India’s Supreme Court has given SpiceJet (SG, Delhi Int’l) three weeks to settle its financial issues with Credit Suisse, opting to postpone for this period a liquidation order against the airline which the Madras High Court confirmed in early January, local media reported.

The order relates to a USD24.1 million debt that the investment bank had taken over from Swiss maintenance firm SR Technics. The Supreme Court had agreed to hear on January 28 a final appeal SpiceJet had filed against it.

At the January 28 hearing, the indebted budget airline’s senior lawyer Mukul Rohatgi requested three more weeks to try to resolve the issue with Credit Suisse out of court. KV Vishwanathan, appearing for the Swiss firm, agreed to the adjournment.

SpiceJet has argued that SR Technics did not possess the approval from India’s Directorate General of Civil Aviation for the period in question, 2009 to 2015, but the Madras court insisted that the airline had still availed of its services. The Supreme Court judge agreed, saying, as quoted by Asianet News, “This is not the way you run airlines.”
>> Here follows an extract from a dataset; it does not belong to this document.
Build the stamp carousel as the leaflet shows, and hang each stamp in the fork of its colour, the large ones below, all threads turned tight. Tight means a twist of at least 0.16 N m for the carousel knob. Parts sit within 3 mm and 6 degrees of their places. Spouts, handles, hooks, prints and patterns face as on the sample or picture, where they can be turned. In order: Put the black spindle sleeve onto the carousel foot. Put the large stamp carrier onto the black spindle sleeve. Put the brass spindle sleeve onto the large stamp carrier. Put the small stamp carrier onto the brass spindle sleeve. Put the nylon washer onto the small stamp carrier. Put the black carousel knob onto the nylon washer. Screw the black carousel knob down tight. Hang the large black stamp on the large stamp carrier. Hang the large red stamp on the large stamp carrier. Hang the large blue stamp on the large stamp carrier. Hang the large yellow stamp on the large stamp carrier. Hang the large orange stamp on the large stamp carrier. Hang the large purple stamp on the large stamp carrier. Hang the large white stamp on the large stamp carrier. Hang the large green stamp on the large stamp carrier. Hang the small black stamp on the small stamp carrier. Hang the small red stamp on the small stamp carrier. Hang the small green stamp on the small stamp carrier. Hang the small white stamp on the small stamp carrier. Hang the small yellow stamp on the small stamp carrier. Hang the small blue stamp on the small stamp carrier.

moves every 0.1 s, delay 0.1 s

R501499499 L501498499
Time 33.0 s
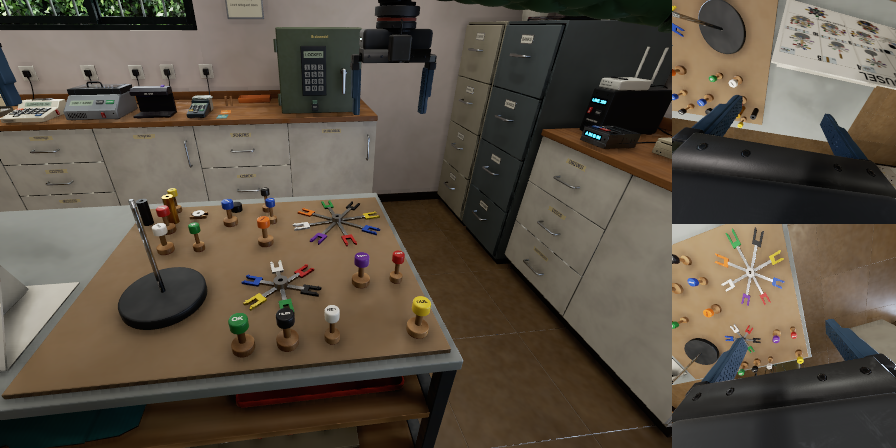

According to the newspaper BusinessLine, senior management at the Airports Authority of India met on January 27 to discuss the issue, in relation to SpiceJet’s outstanding debts to the state-run airport operator. The body is now likely to invoke the carrier’s bank guarantees so it can recover the debt, amounting to over INR1.2 billion rupees (USD16 million), to cushion itself against any adverse ruling at the Supreme Court, a source told the daily.